Dans le souci de réglementer le secteur de transport routier en Guinée, le président par intérim de l’Union nationale des transporteurs routiers de guinée (UNTRG), Alpha Amadou Bah revient d’abord sur les difficultés avant de proposer des solutions pour le bon fonctionnement de ce secteur. C’est au cours d’un entretien qu’il a accordé à notre rédaction.
Bonjour monsieur, présentez-vous s’il vous plait
Je m’appelle Alpha Amadou Bah, le président par intérim de l’Union Nationale des Transporteurs Routiers de Guinée et premier vice coordinateur chargé des relations extérieures du comité de gestion.
Comment se porte votre structure ?
L’Union Nationale des Transporteurs Routiers de Guinée se porte très bien. Grâce à notre arrivée, il y a eu beaucoup de changements que nous avons réalisés pour montrer notre capacité et prouver aussi aux transporteurs ce que nous pouvons faire à l’intérêt des transporteurs routiers de Guinée et à l’ensemble des syndicats que nous sommes.
D’abord, on a mis en place un bureau composé de jeunes et de vieux. A l’arrivée du comité de gestion, on a jugé utile de faire certains changements. Il s’agit en premier lieu, de se promener dans toutes les 33 préfectures du pays, voir là où nous avons des représentants, puis les informer pour la mise en place des bureaux préfectoraux pour qu’on puisse organiser le congrès national.
A ce niveau, on a beaucoup avancé. Avant ça, quand le comité a été mis en place au palais du peuple devant tout le monde, le président national avait accepté de signer pour que le comité de gestion puisse connaître qu’il y avait le bureau national qui existait par le nom. C’était le président national El Cissé Souleymane qui fonctionnait à tout moment et à tous les postes. Donc, ce comité de gestion est venu au secours pour remplacer le bureau national pour faire fonctionner l’Union Nationale des Transporteurs Routiers de Guinée comme ça se doit.
On est en train de réviser le règlement intérieur de notre statut et notarié à la faveur de tous les transporteurs guinéens. Cette structure n’appartient ni pour une personne ni pour une famille. C’est pour tous les transporteurs routiers de Guinée.
Comment travaillez-vous avec le ministère des transports ?
En principe, l’Union Nationale des Transporteurs Routiers de Guinée doit avoir un bureau au niveau du ministère des transports qui nous représente à la Direction Nationale des Transports (DNT). Si vous voyez que le transport routier n’a pas été respecté en Guinée, c’est la faute du gouvernement. Quand il y a un contrat de transport, ils donnent des personnes qui n’ont même pas de véhicules, et qui ne sont pas des transporteurs aussi. Pire, qui ne sont pas même pas des Guinéens. C’est à ceux-là que le gouvernement donne le contrat pour la sous-traitante.

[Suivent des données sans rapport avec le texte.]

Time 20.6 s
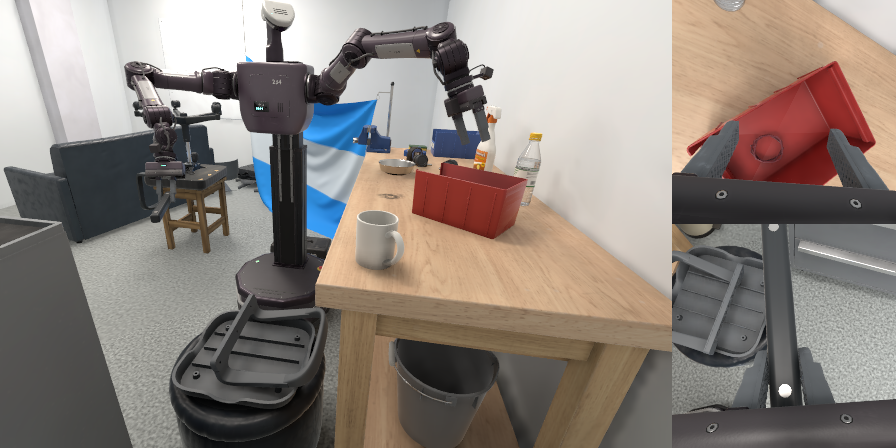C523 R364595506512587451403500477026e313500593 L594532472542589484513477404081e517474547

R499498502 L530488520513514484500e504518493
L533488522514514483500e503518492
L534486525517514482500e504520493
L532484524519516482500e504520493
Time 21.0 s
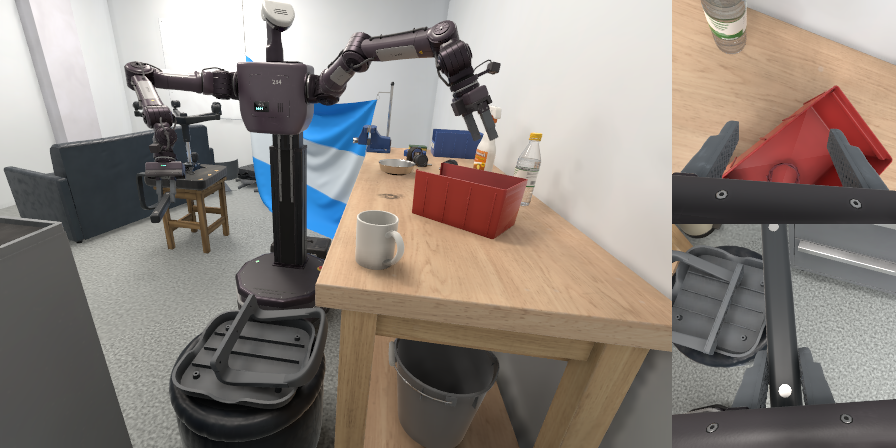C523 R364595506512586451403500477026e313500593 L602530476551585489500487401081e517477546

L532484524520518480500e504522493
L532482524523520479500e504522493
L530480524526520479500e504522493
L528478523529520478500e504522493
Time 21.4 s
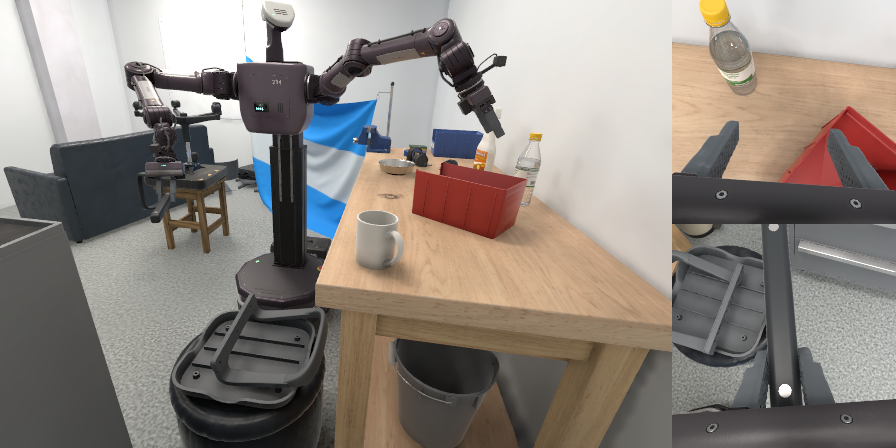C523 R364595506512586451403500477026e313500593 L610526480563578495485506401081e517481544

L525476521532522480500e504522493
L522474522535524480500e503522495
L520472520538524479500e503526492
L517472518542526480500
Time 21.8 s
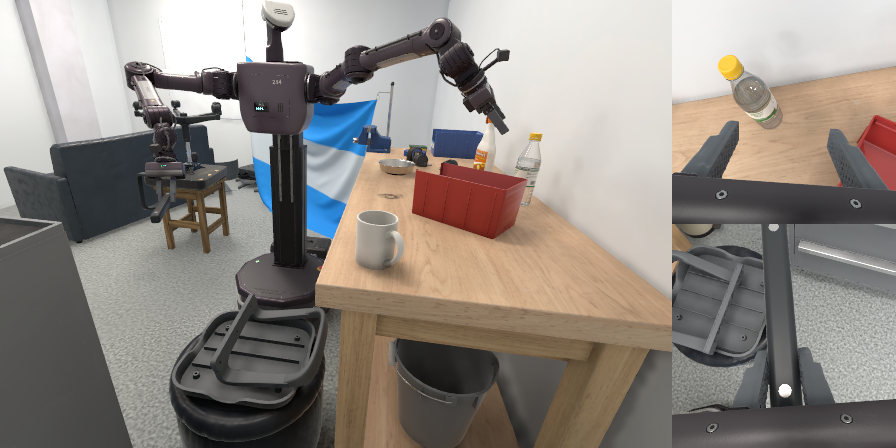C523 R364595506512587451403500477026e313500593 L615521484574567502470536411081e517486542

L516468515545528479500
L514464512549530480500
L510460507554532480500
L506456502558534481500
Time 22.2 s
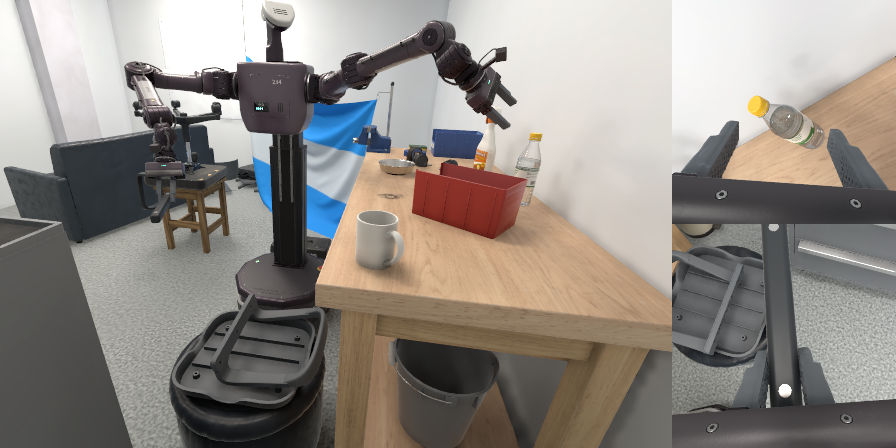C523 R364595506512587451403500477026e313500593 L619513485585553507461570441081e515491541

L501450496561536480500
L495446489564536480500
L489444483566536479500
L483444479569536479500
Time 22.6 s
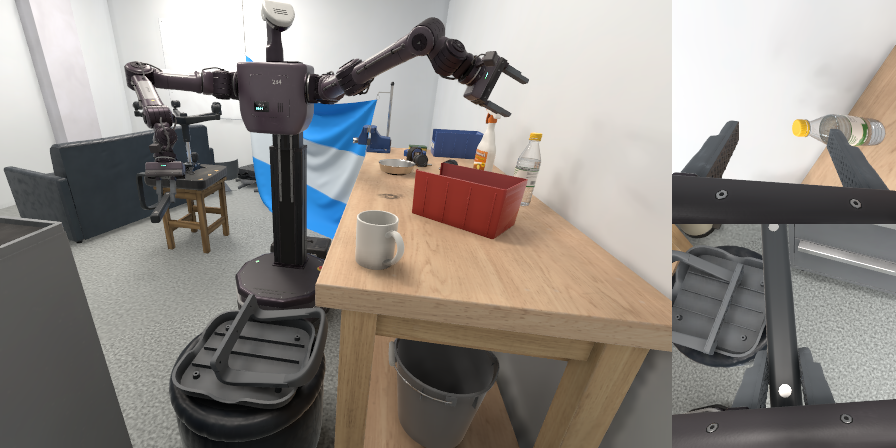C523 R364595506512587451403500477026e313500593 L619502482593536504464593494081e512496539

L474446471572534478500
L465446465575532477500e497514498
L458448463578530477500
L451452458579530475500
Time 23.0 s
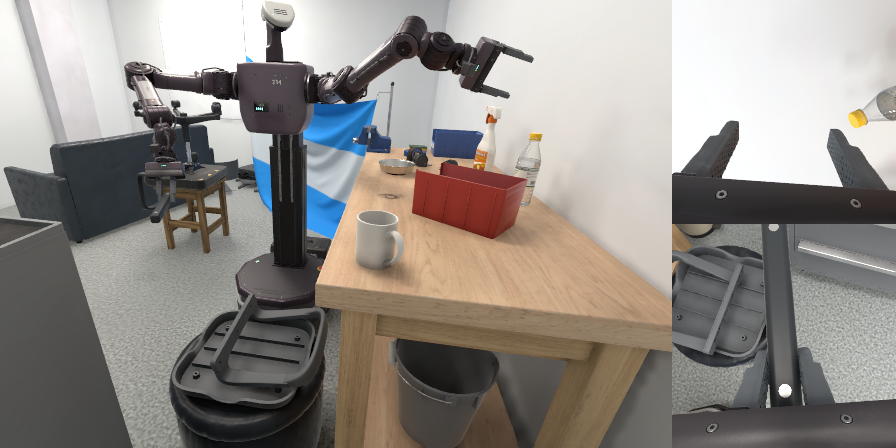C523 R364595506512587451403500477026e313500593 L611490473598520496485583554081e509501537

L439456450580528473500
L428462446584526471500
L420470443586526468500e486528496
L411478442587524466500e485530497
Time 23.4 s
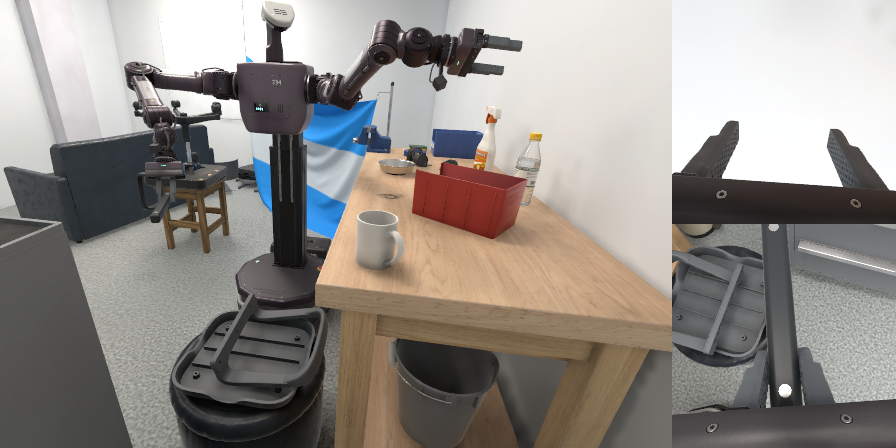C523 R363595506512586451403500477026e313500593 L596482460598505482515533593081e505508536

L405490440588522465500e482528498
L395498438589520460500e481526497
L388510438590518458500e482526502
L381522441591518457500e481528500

On a trois problèmes principaux dans le secteur du transport guinéen. Le premier problème, ce sont les routes, le deuxième problème, quand on donne la Guinée 50 bus, on doit remettre çà à l’Union Nationale des Transporteurs Routiers de Guinée(UNTRG) en collaboration avec le ministère des transports qui doit s’organiser pour la gestion. Le gouvernement a géré plusieurs fois et le résultat est toujours négatif. Donc, nous demandons à l’Etat de nous essayer aussi, puisse que dans notre rang, tu peux voir une personne qui a plus de 50 camions et il gère ça sans tomber en faillite. Troisième problème, le gouvernement guinéen ne doit pas se déplacer aller négocier pour des véhicules à l’extérieur sans associer la fédération patronale des transports de l’union nationale. C’est nous qui utilisons ces véhicules. C’est nous qui savons les meilleures qualités.
Quelle est la solution que vous envisagez pour la bonne marche du secteur de transports en Guinée ?
Pour la bonne marche du secteur de transport dans notre pays, nous demandons à tous les transporteurs d’adhérer à une structure syndicale, prendre leur carte de membres et surtout de payer leur cotisation. Parce que ce sont les cotisations qui font fonctionner une structure syndicale.
Quelle analyse faites-vous de la situation politique dans notre pays ?
Nous, la politique ne nous intéresse pas. Mais, ce que je vais dire aux politiciens, c’est d’accepter les résultats sortis des urnes. Je leur demande aussi de prôner la paix et quiétude sociale. La guerre n’arrange rien, sans la paix pas de développement.